** This topic is intended to be a refresher for all of us when we need a quick review for MPLS **
Recommended Readings MPLS Summary
## Acronyms For MPLS ##
1. LSR [Label Switch Router]: router that support MPLS
2. Ingress LSR: first hop PE, takes an IP packet and imposes a new label and forwards the packet.
3. Intermediate LSR: P router that SWAPS MPLS labels and forwards to next LSR
4. Egress LSR: last hop PE, POPS labels and forwards IP packet
5. LSP [Label Switched Path]: its unidirectional data plane for a labeled packet through the LSRs
6. Downstream/Data plane: the transit path to the network you are trying to reach.
7. Upstream/Control plane: it begins at the network that is being advertised, LDP is used to advertise labels.
## Overview ##
Quoted from MPLS Summary
1. MPLS stands for Multi-Protocol Label switching.
2. It defines a mechanism for the packet forwarding in the network routers.
3.It was originally developed to provide faster packet forwarding than traditional IP routing.
4. The flexibility of MPLS has led to it becoming the default way for modern networks to achieve Quality of Service (QoS), next generation VPN services, and optical signaling.
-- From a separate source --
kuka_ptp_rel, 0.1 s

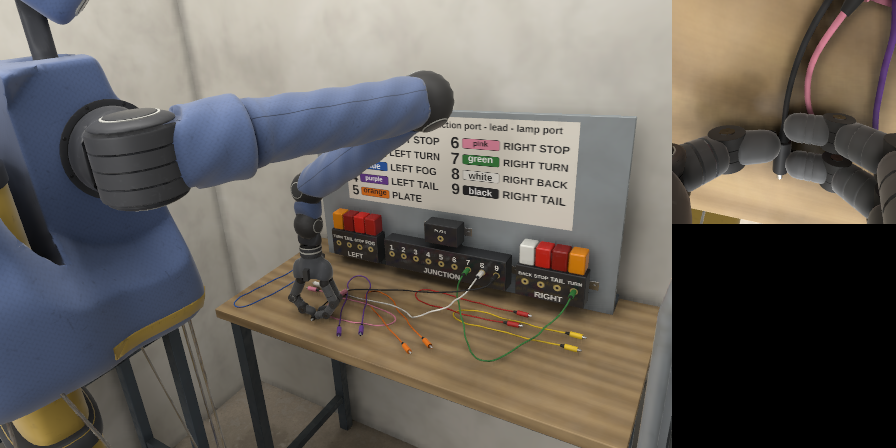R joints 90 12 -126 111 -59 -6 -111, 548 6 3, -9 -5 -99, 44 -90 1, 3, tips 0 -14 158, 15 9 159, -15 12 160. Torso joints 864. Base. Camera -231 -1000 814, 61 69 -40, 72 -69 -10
5. MPLS also uses IP addresses, either v4 or v6, to identify end points and intermediate switches and routers. This makes MPLS networks IP-compatible and easily integrated with traditional IP networks. However, unlike traditional IP, MPLS flows are connection-oriented and packets are routed along pre-configured Label Switched Paths (LSPs).
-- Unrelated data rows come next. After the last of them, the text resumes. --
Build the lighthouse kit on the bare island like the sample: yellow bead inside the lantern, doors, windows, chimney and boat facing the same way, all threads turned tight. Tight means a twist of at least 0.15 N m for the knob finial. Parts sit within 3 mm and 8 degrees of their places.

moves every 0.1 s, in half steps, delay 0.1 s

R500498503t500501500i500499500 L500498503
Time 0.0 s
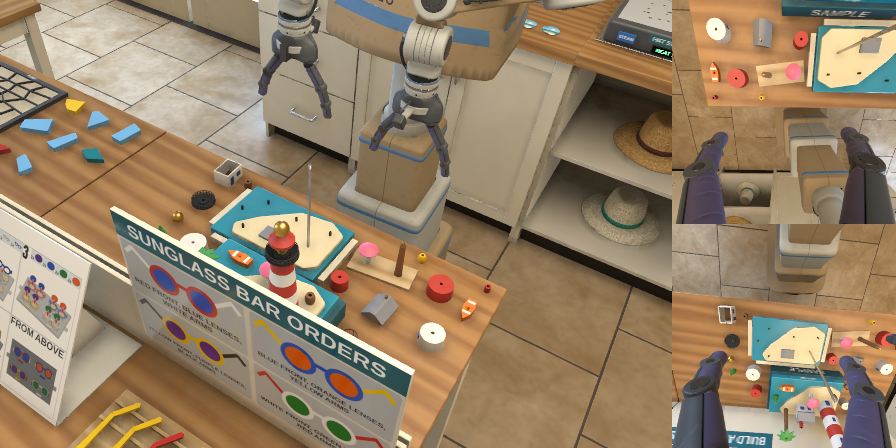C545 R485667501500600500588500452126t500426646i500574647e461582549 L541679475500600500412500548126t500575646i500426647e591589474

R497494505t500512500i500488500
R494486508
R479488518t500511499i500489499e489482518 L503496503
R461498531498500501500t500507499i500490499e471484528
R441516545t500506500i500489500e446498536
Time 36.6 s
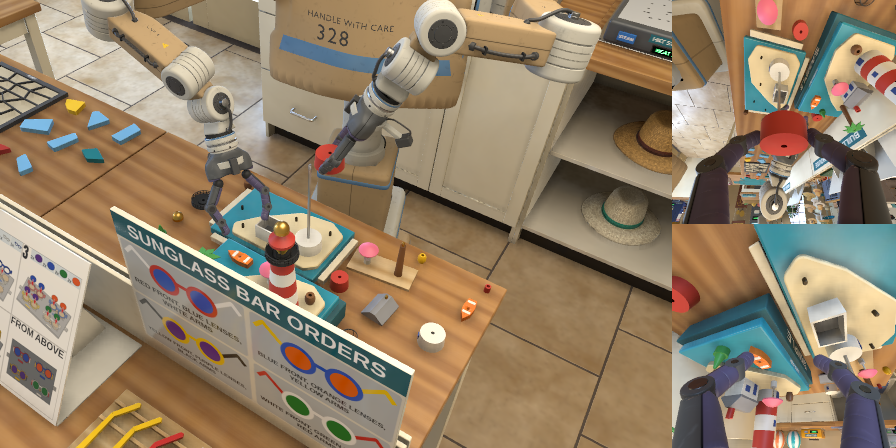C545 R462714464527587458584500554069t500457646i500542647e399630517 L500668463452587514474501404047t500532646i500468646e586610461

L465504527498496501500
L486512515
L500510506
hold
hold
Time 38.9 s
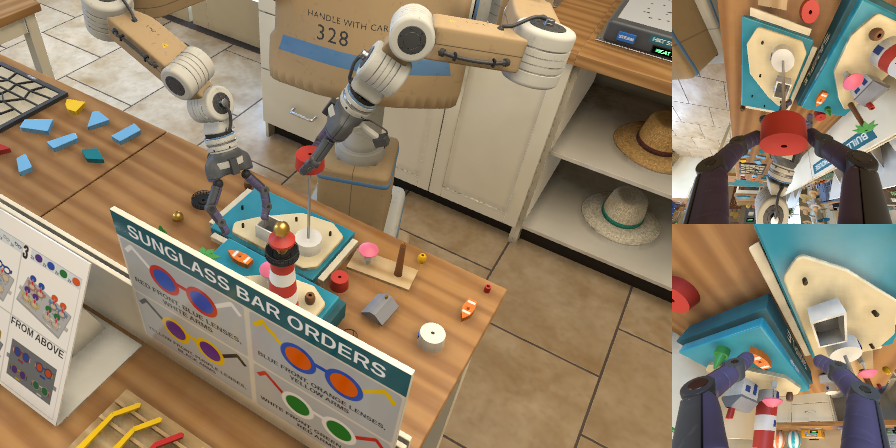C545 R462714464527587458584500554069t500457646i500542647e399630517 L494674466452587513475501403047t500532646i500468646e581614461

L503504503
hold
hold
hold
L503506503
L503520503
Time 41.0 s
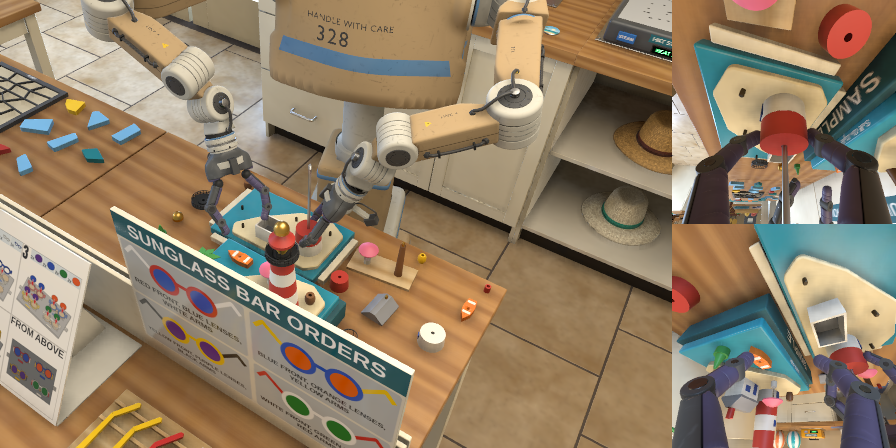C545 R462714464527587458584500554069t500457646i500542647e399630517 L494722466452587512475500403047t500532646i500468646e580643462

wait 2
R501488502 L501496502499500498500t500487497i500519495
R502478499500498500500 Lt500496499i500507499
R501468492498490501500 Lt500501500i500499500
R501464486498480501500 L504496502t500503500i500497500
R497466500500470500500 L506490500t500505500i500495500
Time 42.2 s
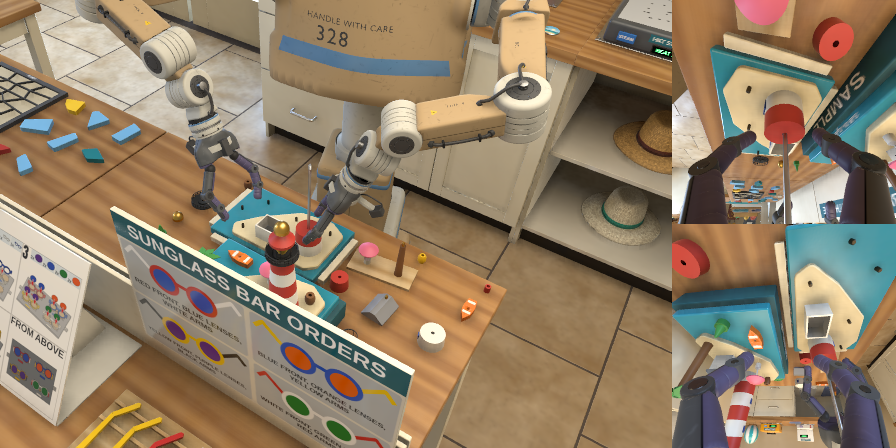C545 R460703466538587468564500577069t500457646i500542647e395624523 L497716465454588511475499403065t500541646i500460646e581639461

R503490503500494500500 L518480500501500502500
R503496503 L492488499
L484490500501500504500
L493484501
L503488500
6. MPLS defines only the forwarding mechanism; it uses other protocols to establish the LSPs. Two separate protocols are needed to perform this task: a routing protocol (ISIS, OSPF) and a signaling protocol (LDP, TDP).
## MPLS Basics ##
1. Forwarding packets:
1.1. IP routers forward packets based on IP packet header, CEF and FIB table
1.2. MPLS routers forward packets based on MPLS labels and LFIB table
2. IP packet Switching
2.1. Process switching: look up every packet to decide a forwarding
2.2. Cache based switching: first packet is process witched and the info is cached for future packets in the flow.
2.3.Topology based switching (CEF): CEF uses the FIB and Adjacency table for forwarding decisions even before the first packet arrives
3. MPLS Basics
3.1. each router assigns a locally significant label for each IP route and advertise them to its neighbors
3.2. LDP is used to exchange labels
3.3. uses IP routing info to determine the direction of the next hop to forward a labeled packet
4. MPLS Forwarding
4.1. PE routers do IP lookup, if an LDP neighbor advertised a label for that IP network, the PE will PUSH the advertised label and forward the packet to the downstream neighbor
4.2. P routers swaps the local label and forward the packets to the downstream neighbor
4.3. Egress PE will POP remaining labels and forward the packet as an IP packet
4.4. MPLS enabled routers will prefer label forwarding over IP forwarding if available
4.5. If and LSR receives a labeled packet and it has no local label for labeled packet, the LSR will drop the packet.
## Control/Data Plane ##
1. IP Control Plane: Routing Protocols – RIB
2. MPLS Control Plane: LDP – LIB
3. IP Data Plane: FIB (CEF forwarding information base)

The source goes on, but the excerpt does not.